Disrupting ‘sleepy’ categories
It’s an aisle Arora thinks has become “stale”. He hopes Gymkhana can do for the world food aisle what he’s seen multiple “disruptive brands” do for others “when they come after those sleepy categories”.
“You talk about the most mundane category: canned tomatoes. Then here comes Mutti with this incredible quality, doing a phenomenal job of delivering a product that’s two, three times more expensive.
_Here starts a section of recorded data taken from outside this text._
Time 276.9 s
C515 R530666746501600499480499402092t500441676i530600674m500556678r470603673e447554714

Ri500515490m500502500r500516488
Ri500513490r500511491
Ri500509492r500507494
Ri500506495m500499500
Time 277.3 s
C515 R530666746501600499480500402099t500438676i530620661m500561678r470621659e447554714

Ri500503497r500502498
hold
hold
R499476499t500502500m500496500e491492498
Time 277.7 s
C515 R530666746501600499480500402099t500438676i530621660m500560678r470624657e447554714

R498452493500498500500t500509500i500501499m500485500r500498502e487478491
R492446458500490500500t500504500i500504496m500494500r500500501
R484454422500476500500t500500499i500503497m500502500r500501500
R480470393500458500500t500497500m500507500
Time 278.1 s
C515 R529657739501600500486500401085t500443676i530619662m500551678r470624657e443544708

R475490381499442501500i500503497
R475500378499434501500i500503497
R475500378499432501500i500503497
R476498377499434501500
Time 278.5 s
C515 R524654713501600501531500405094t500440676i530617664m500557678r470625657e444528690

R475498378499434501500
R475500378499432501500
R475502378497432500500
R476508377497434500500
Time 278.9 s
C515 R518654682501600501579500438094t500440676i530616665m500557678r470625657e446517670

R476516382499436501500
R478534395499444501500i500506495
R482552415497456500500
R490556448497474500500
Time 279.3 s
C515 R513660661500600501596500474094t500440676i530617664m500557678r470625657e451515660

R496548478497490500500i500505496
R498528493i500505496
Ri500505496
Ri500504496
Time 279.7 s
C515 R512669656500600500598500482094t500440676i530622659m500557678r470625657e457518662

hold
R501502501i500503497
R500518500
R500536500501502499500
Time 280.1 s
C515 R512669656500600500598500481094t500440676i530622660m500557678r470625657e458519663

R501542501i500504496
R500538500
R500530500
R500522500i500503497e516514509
Bold Bean, Pip & Nut, Manilife – these are all brands that are going after these sleepy categories.”
Gymkhana is also going after the US. Its first restaurant will open in Las Vegas “in November or December”, with Gymkhana Fine Foods launching at a similar time online, to be followed by “a national exclusive launch in a big retailer in February”.
Meanwhile, on British shores, the brand is in “late-stage talks” with further national retailers for launches next year while it’s also planning some “very exciting, very disruptive innovation” for April.
The response from retailers has been “amazing”. After initially listing six SKUs in 120 stores in October, Waitrose rolled the brand out to 289 stores in May and took five more products.
“We’ve taken a category that was growing at 1%-2% at Waitrose and completely changed its trajectory – and 94% of that category growth is driven by Gymkhana,” Arora says. “Ottolenghi is doing the same for Middle Eastern. It’s a groundswell. All of a sudden, consumers are like: You know what? To expect any sort of quality in a jar, I’ve got to pay minimum £5. So, you just shifted the consumer. And that’s what retailers love.”